Anti-Resolutions: Embracing the Natural Rhythm of Winter

Every year, the new calendar year whispers promises: “New Year, New You.” But at camp, we know growth doesn’t follow a calendar. Children and families flourish in rhythm with nature — learning, exploring, and growing in small, steady ways. Winter, the darkest season, is still here, and there’s value in slowing down rather than racing toward resolutions.


The Dark Season is Still Here.

The soil is quietly deepening its roots. The trees rest. Even the stars feel closer in the long nights. Life, like nature, moves on its own timetable. January 1st is just a day — a wonderful opportunity for reflection, yes, but not a starting bell for a new you.

Instead of resolutions, here are five anti-resolutions — gentle, grounding invitations inspired by camp rhythms and the natural world. Take what feels right. Leave the rest.

5 Anti-Resolutions for the New Year

1. Let Winter Be Winter

Rather than asking yourself to “start fresh,” allow yourself to stay where you are for a while.

Winter is not a failure of momentum — it’s a necessary slowing. Just as roots deepen in cold soil, this season invites rest, reflection, and quiet resilience. There’s no need to push growth before it’s ready.

Ask yourself: What if nothing is wrong with this slower pace?

2. Reflect Instead of Reinvent

Instead of resolving to become someone new, look gently at who you already are.

What moments from the past year surprised you?
Where did your family grow stronger — even quietly?
What challenges revealed something you didn’t know you had?

Reflection honors lived experience. Reinvention often ignores it.

At camp, we know growth happens in small, steady moments — not in dramatic overhauls.

3. Tend the Inner Landscape

Winter is when the unseen work happens.

Rather than setting goals, tend to your inner life:

  • Notice what thoughts you return to.

  • Pay attention to what drains you — and what steadies you.

  • Give yourself permission to not have answers yet.

This kind of attention is not passive; it’s foundational.

4.  Choose Connection Over Productivity

January often arrives with pressure to optimize — schedules, routines, selves.

This winter, consider letting connection be enough.

  • A shared meal without distractions

  • A slow walk together

  • A quiet game night

  • Sitting near one another without an agenda

At camp, some of the most meaningful moments happen not during activities — but in between them.

5.  Trust the Slow Return of Light

After the winter solstice, the days lengthen almost imperceptibly. You don’t see the light returning at first — you trust that it is.

Growth works the same way.

You don’t need a plan for the whole year. You don’t need to be motivated yet. You only need to stay present long enough for the light to come back, one minute at a time.

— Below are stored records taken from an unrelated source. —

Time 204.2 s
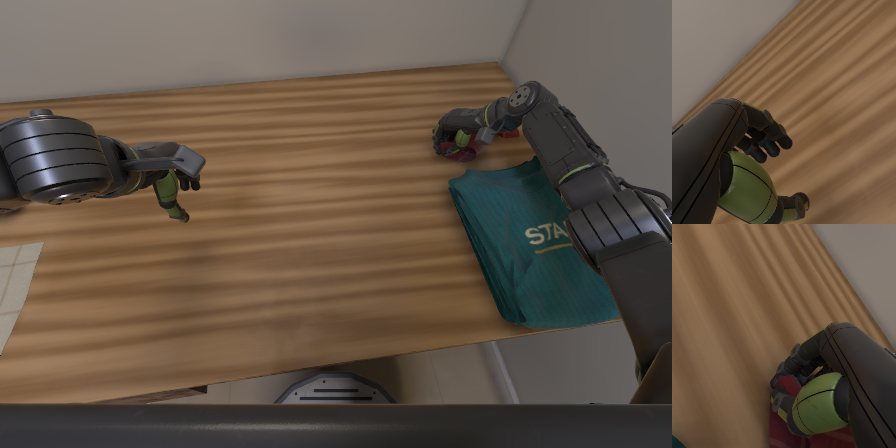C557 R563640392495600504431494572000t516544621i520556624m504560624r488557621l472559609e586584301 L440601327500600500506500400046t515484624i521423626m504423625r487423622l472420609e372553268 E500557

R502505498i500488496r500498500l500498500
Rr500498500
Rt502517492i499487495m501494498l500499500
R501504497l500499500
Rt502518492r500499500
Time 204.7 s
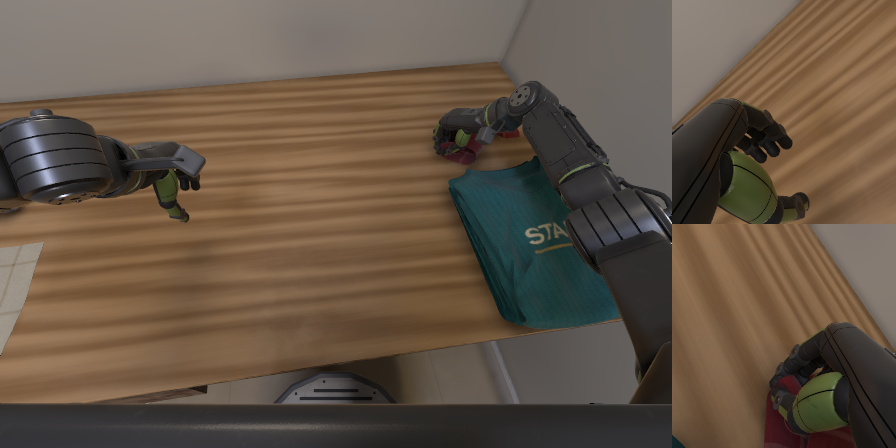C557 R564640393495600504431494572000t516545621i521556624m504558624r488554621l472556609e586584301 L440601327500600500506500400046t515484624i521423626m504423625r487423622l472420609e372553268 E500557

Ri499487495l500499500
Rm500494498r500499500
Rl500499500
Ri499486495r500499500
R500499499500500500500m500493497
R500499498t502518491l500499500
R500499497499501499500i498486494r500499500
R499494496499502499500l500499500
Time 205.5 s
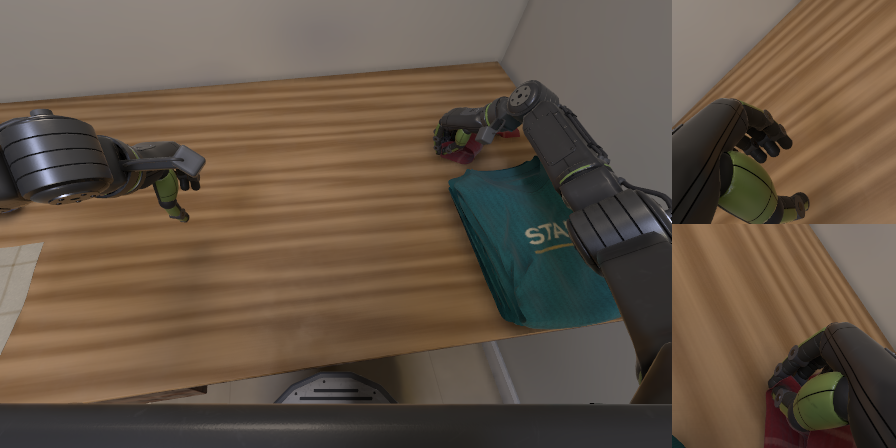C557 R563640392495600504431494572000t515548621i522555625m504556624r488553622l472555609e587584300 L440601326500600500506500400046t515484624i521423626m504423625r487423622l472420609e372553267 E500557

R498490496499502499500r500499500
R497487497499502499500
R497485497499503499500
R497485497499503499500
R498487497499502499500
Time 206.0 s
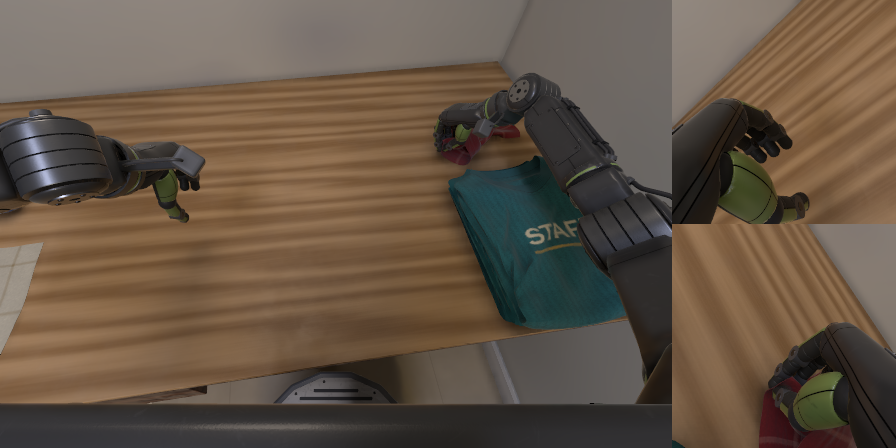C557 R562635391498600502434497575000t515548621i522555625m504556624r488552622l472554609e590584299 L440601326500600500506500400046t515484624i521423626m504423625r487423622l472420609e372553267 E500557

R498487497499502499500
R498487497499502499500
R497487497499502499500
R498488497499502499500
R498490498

Spring will arrive when it’s meant to.


This season isn’t asking you to improve.
It’s asking you to listen.

To rest where rest is needed.
To deepen where depth is forming.
To trust that becoming happens even when nothing looks busy.

At Mountain Meadow, we know that the most meaningful growth doesn’t rush the calendar — it follows the rhythm of the land.

May you enter this new year gently, rooted, and exactly where you need to be.

The real “new year” will happen in its own time, and you’ll feel it in your bones when it arrives. Until then, savor the stillness.